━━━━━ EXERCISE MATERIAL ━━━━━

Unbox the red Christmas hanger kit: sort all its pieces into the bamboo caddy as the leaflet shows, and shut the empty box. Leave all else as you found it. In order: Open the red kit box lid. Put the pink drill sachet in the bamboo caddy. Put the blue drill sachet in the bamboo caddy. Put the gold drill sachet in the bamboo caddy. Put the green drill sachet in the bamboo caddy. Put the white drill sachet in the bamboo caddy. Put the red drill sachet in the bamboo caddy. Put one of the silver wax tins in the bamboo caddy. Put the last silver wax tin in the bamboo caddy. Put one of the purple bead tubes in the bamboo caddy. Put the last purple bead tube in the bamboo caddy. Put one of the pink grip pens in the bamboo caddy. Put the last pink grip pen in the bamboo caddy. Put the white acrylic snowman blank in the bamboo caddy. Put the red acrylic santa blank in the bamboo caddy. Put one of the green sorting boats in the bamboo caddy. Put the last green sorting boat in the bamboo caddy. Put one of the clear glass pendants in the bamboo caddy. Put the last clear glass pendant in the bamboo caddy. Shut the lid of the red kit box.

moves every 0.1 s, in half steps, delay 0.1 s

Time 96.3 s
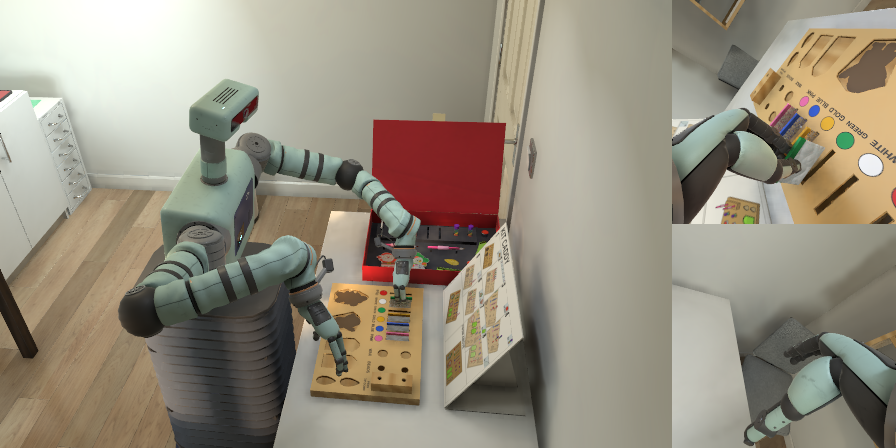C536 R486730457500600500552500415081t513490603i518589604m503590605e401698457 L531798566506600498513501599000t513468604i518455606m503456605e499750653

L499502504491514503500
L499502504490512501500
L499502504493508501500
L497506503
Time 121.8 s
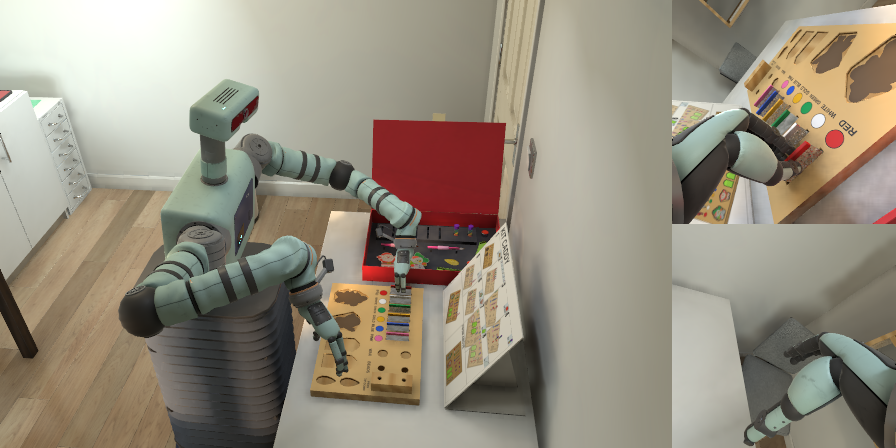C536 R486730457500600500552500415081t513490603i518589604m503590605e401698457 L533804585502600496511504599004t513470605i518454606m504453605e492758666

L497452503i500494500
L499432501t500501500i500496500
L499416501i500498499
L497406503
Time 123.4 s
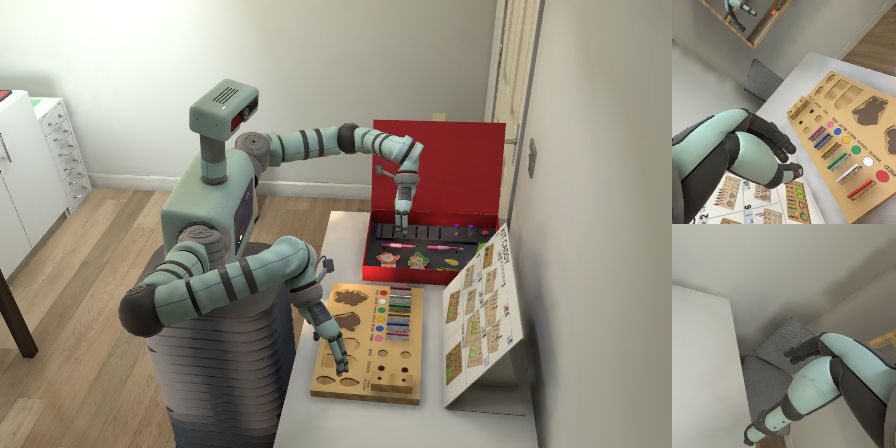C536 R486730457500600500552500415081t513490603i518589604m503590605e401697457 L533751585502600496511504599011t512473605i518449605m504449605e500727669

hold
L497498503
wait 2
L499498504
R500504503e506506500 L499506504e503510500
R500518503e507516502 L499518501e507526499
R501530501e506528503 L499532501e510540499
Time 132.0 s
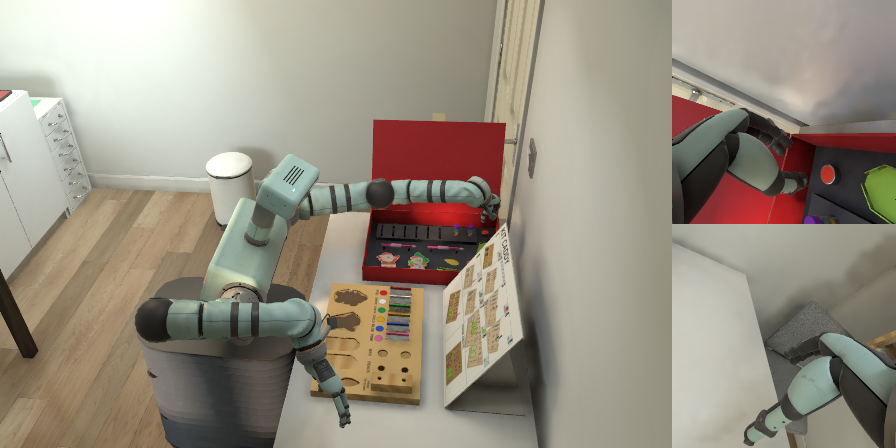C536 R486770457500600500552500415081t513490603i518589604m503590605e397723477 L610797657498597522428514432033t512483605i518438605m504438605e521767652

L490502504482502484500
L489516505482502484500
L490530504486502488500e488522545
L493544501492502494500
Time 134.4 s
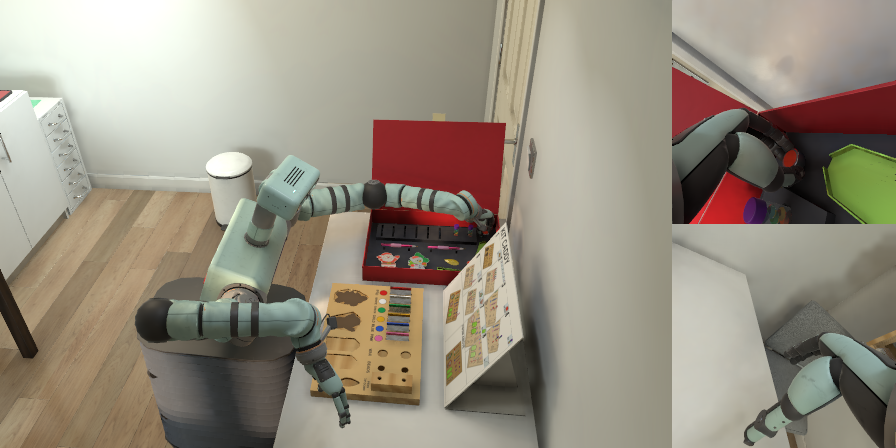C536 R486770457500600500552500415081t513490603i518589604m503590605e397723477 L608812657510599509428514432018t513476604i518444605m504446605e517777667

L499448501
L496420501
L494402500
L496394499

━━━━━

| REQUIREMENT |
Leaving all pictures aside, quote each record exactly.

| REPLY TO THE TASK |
Unbox the red Christmas hanger kit: sort all its pieces into the bamboo caddy as the leaflet shows, and shut the empty box. Leave all else as you found it. In order: Open the red kit box lid. Put the pink drill sachet in the bamboo caddy. Put the blue drill sachet in the bamboo caddy. Put the gold drill sachet in the bamboo caddy. Put the green drill sachet in the bamboo caddy. Put the white drill sachet in the bamboo caddy. Put the red drill sachet in the bamboo caddy. Put one of the silver wax tins in the bamboo caddy. Put the last silver wax tin in the bamboo caddy. Put one of the purple bead tubes in the bamboo caddy. Put the last purple bead tube in the bamboo caddy. Put one of the pink grip pens in the bamboo caddy. Put the last pink grip pen in the bamboo caddy. Put the white acrylic snowman blank in the bamboo caddy. Put the red acrylic santa blank in the bamboo caddy. Put one of the green sorting boats in the bamboo caddy. Put the last green sorting boat in the bamboo caddy. Put one of the clear glass pendants in the bamboo caddy. Put the last clear glass pendant in the bamboo caddy. Shut the lid of the red kit box.

moves every 0.1 s, in half steps, delay 0.1 s

Time 96.3 s
C536 R486730457500600500552500415081t513490603i518589604m503590605e401698457 L531798566506600498513501599000t513468604i518455606m503456605e499750653

L499502504491514503500
L499502504490512501500
L499502504493508501500
L497506503
Time 121.8 s
C536 R486730457500600500552500415081t513490603i518589604m503590605e401698457 L533804585502600496511504599004t513470605i518454606m504453605e492758666

L497452503i500494500
L499432501t500501500i500496500
L499416501i500498499
L497406503
Time 123.4 s
C536 R486730457500600500552500415081t513490603i518589604m503590605e401697457 L533751585502600496511504599011t512473605i518449605m504449605e500727669

hold
L497498503
wait 2
L499498504
R500504503e506506500 L499506504e503510500
R500518503e507516502 L499518501e507526499
R501530501e506528503 L499532501e510540499
Time 132.0 s
C536 R486770457500600500552500415081t513490603i518589604m503590605e397723477 L610797657498597522428514432033t512483605i518438605m504438605e521767652

L490502504482502484500
L489516505482502484500
L490530504486502488500e488522545
L493544501492502494500
Time 134.4 s
C536 R486770457500600500552500415081t513490603i518589604m503590605e397723477 L608812657510599509428514432018t513476604i518444605m504446605e517777667

L499448501
L496420501
L494402500
L496394499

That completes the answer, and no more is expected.